Investments 

How Mifid could help advisers' profit margins

How Mifid could help advisers' profit margins

Mifid could help advisers maintain good profit margins in the years ahead, according to Barry Neilson, chief customer officer at Nucleus.

Under the Mifid rules the end client must be presented with the cost of each of the services they receive, from advice and platform cost to fund management fees, whereas previously the end client was presented only with a bundled charge, covering all aspects of the service.

Mr Neilson said the fact the adviser usually has a closer relationship with the client than either the platform or the fund house, made it more likely that the adviser fee can be maintained over the other fees.

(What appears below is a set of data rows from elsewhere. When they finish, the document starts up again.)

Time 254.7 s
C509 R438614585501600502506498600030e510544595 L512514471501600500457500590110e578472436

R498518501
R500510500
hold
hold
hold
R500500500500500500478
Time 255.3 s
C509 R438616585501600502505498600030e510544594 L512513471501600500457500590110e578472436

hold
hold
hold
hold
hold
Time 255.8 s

He also said advice firms can offer a diverse range of services and focus on the more profitable areas, which should help to protect margins.

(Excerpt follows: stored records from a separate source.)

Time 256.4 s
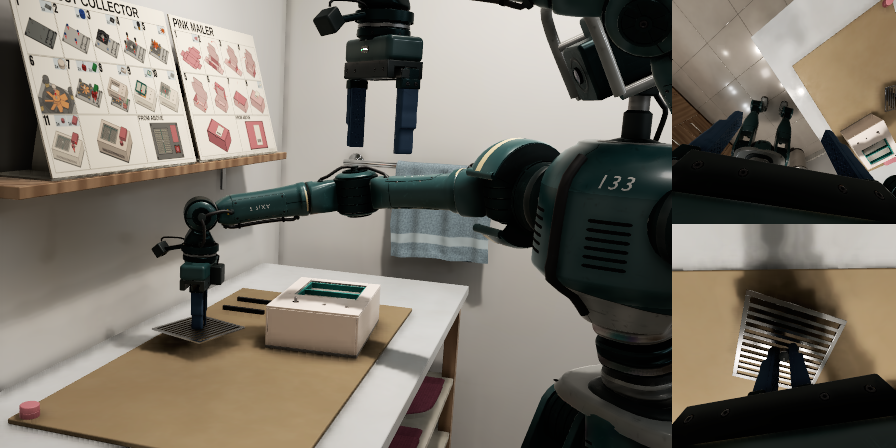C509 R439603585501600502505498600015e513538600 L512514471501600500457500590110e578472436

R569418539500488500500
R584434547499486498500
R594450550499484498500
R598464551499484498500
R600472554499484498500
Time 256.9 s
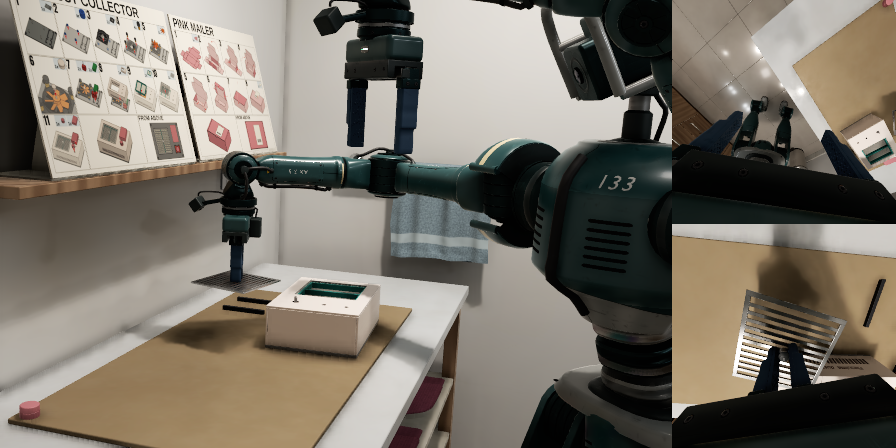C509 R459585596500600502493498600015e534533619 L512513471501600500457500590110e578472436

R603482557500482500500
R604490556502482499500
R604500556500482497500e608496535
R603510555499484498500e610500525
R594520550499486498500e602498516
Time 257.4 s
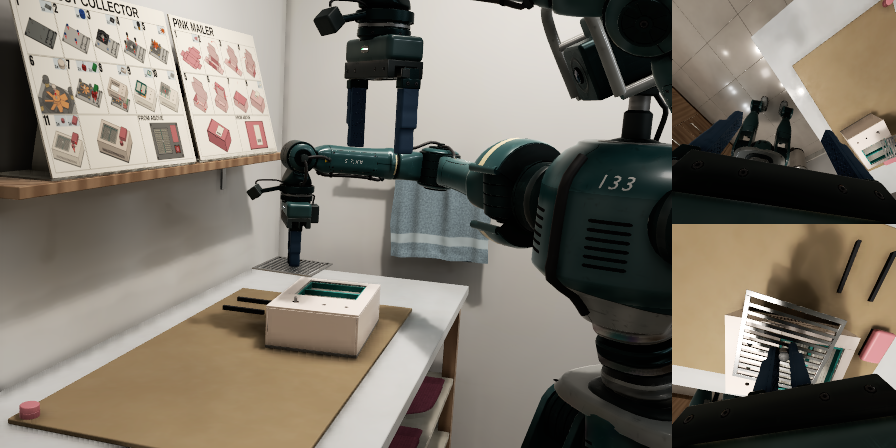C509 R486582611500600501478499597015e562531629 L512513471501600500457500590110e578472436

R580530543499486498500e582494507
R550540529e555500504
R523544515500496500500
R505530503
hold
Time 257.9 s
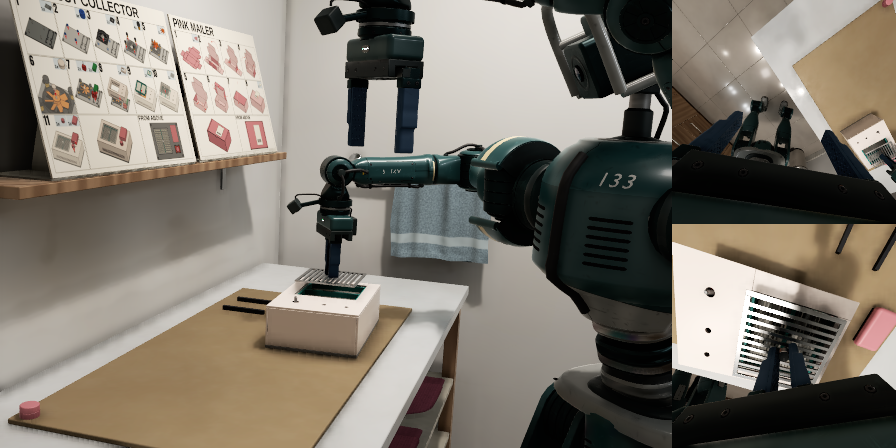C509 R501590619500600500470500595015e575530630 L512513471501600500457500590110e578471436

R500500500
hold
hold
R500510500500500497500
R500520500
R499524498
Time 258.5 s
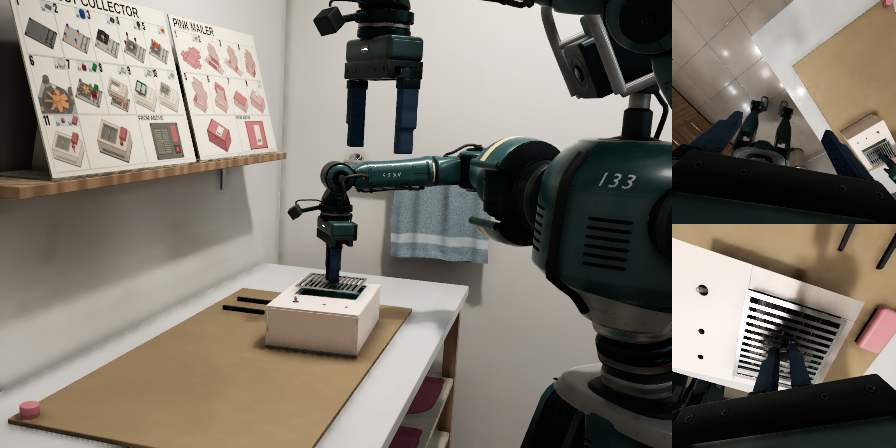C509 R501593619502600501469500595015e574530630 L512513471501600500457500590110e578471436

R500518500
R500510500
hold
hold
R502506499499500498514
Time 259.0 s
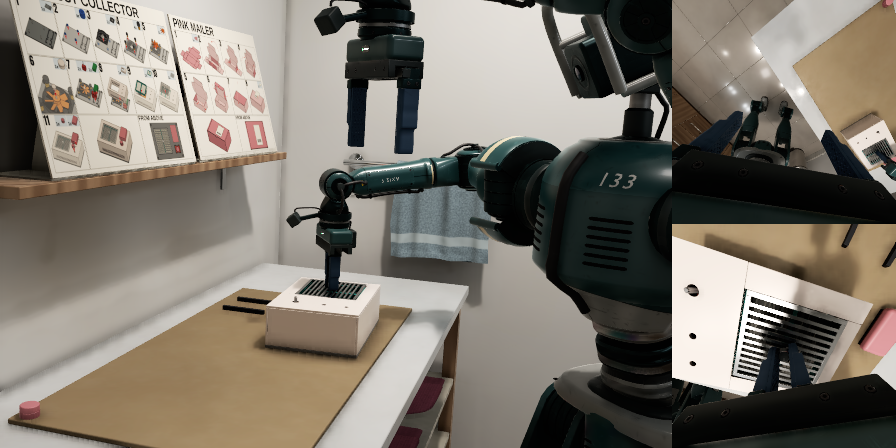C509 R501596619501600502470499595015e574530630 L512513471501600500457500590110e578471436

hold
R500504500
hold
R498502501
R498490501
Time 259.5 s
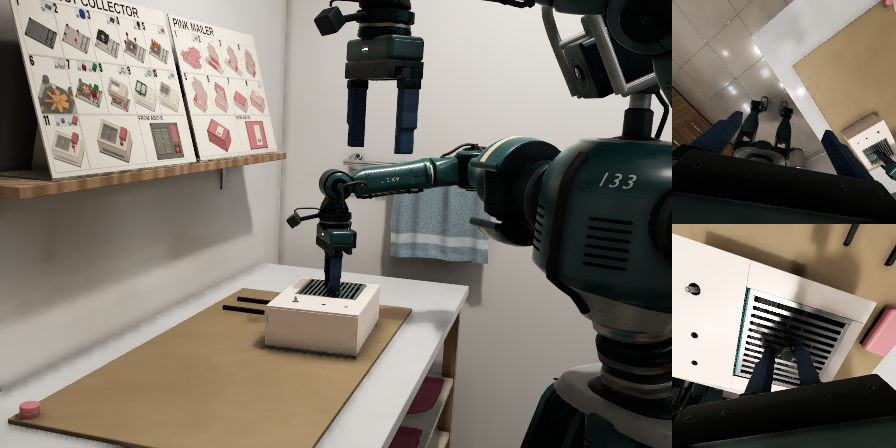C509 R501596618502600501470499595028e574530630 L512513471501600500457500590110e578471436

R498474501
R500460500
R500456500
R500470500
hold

Mr Neilson said: "It is well known that there are issues affecting the industry, with margin pressure.

"With increasing pressure on fees, fund houses, platforms and advisers are all tussling to maintain, or grow, their share of the overall pie. 

"Our view is that the Mifid rules have changed the business models of advice firms.

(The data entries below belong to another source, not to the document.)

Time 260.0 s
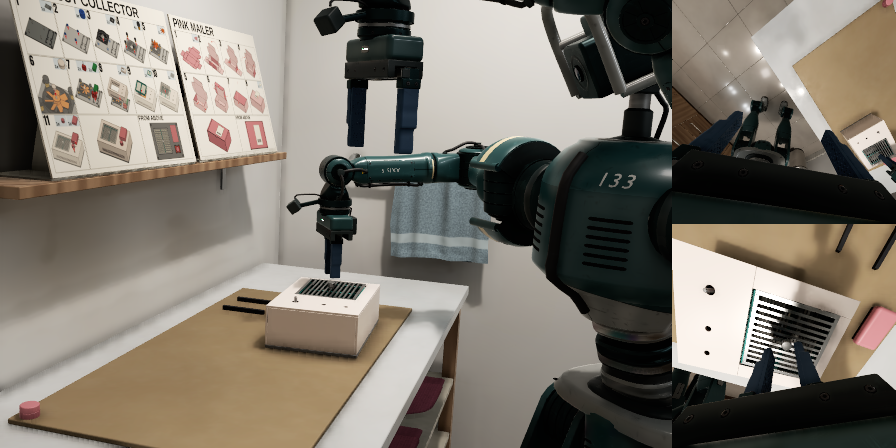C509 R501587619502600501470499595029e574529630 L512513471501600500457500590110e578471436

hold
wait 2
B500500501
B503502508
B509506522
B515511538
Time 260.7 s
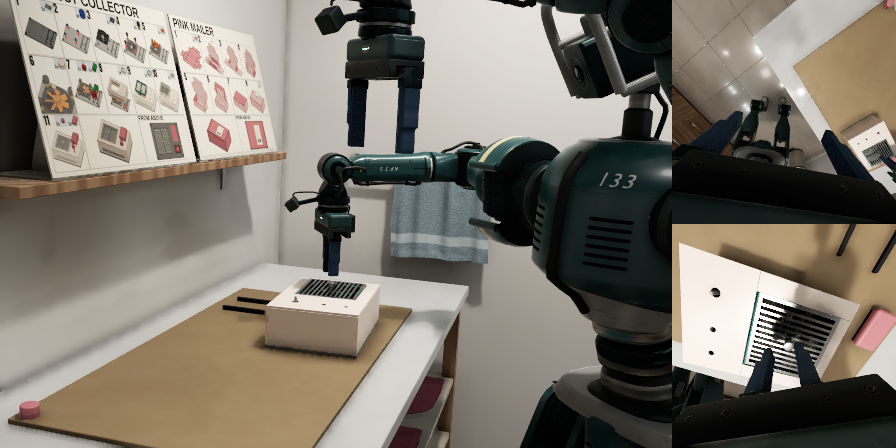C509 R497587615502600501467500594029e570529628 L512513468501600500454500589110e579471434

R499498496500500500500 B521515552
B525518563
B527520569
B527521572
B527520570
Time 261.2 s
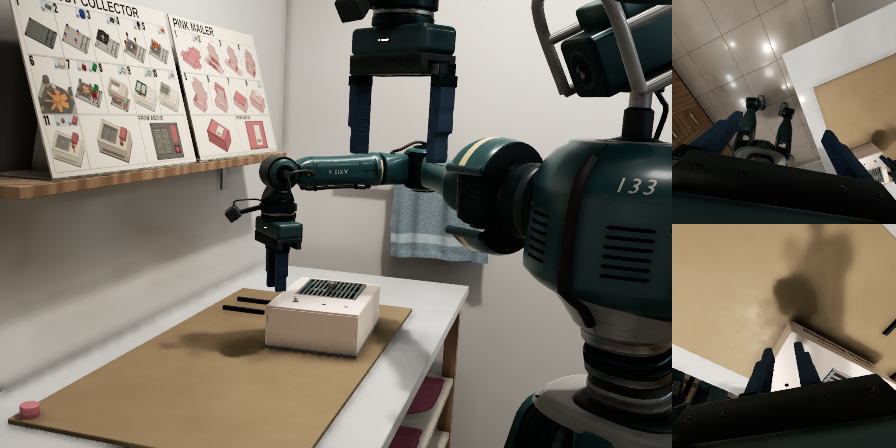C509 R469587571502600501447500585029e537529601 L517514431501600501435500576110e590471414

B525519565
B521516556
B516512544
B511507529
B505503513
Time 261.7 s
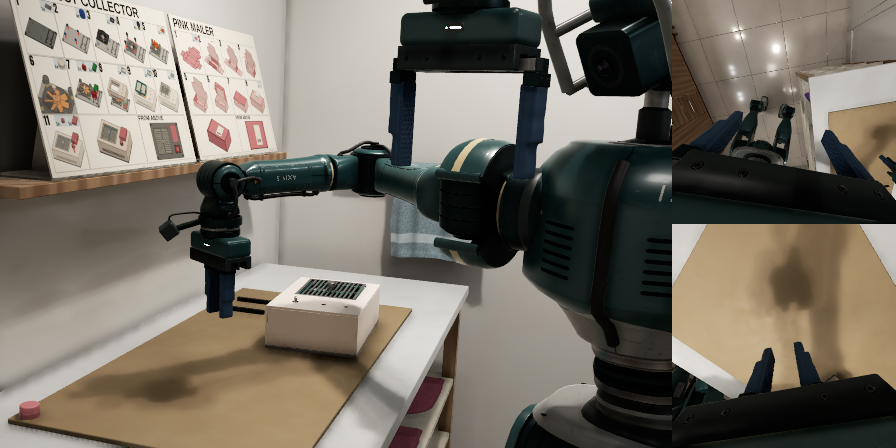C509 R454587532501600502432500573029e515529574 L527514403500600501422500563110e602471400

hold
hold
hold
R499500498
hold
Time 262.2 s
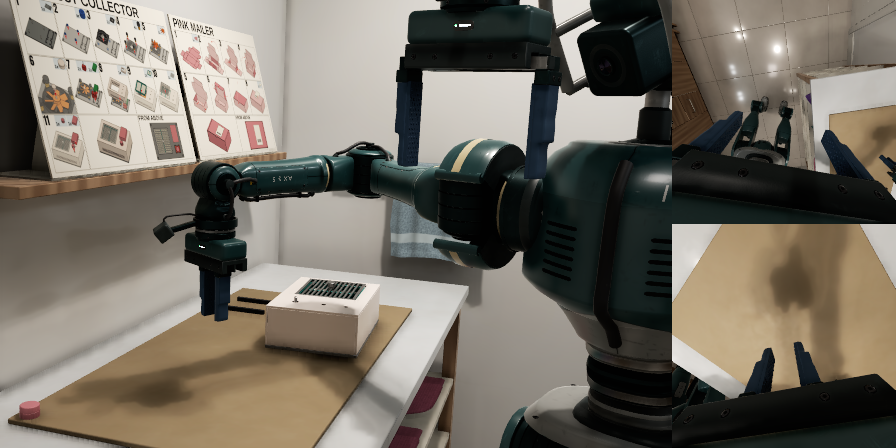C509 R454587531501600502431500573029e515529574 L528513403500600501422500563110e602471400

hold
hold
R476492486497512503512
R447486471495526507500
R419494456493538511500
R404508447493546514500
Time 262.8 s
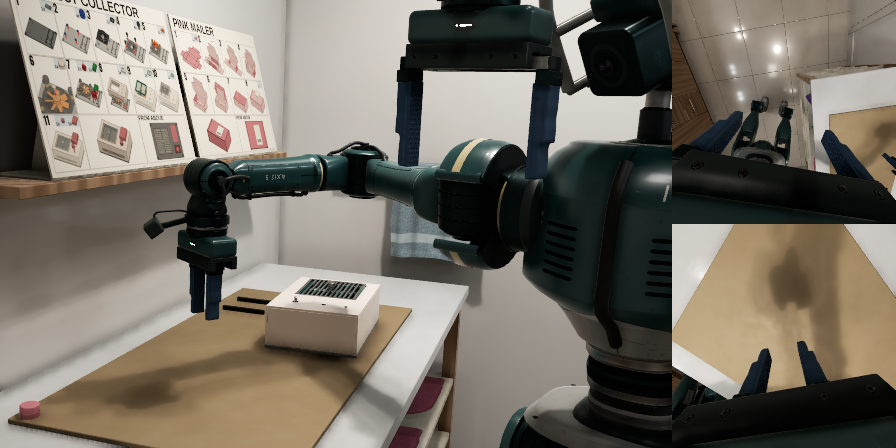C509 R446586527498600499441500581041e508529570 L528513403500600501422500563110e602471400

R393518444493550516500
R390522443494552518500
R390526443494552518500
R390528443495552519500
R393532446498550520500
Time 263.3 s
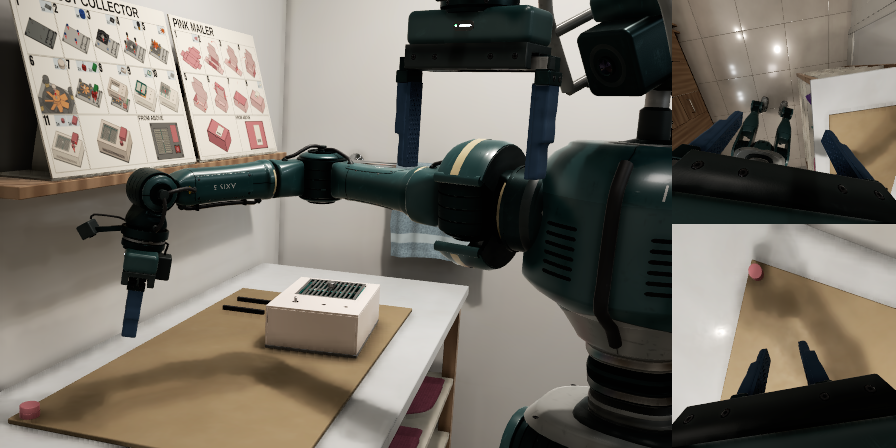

"Different firms focus on different areas. Some of them focus on investment management, others on esoteric areas like will writing and others on general financial planning.

"When it comes to fees, it is well known that there is margin pressure in the industry, with the platforms, the asset managers and the advisers all trying to maintain business models.

"The segment best able to do with the Mifid disclosure rules is the one that is the one closest to the end client, and that is the adviser." 

But Paul Gibson, an adviser with Granite Financial Planning in Aberdeen, disagreed somewhat, suggesting there would be increased pressure on adviser fees going forward.

He said: "The total cost of investing remains far too high for many.

"Clients are now discovering they are paying over 2 per cent to 3 per cent all in and not receiving a particularly good service or investment performance.

"We have experienced several new enquiries from new clients who are paying 30 to 50 per cent more in fees and receiving substantially less in the way of ongoing service.

"Mifid rules - while good in theory - have been implemented poorly but they are a marked improvement on what has [gone on] before."

Mr Gibson uses almost exclusively passive investment products, as he feels the cost of actively managed investment products does not justify the performance.

Meanwhile Mr Neilson warned the picture could be quite different for platforms, which are already struggling to stay profitable.

The Financial Conduct Authority has previously highlighted that platforms are unprofitable businesses on average.

In the interim report of its platform market study last July the regulator looked at a sample of 20 investment platforms and found larger firms tended to be more profitable than smaller ones.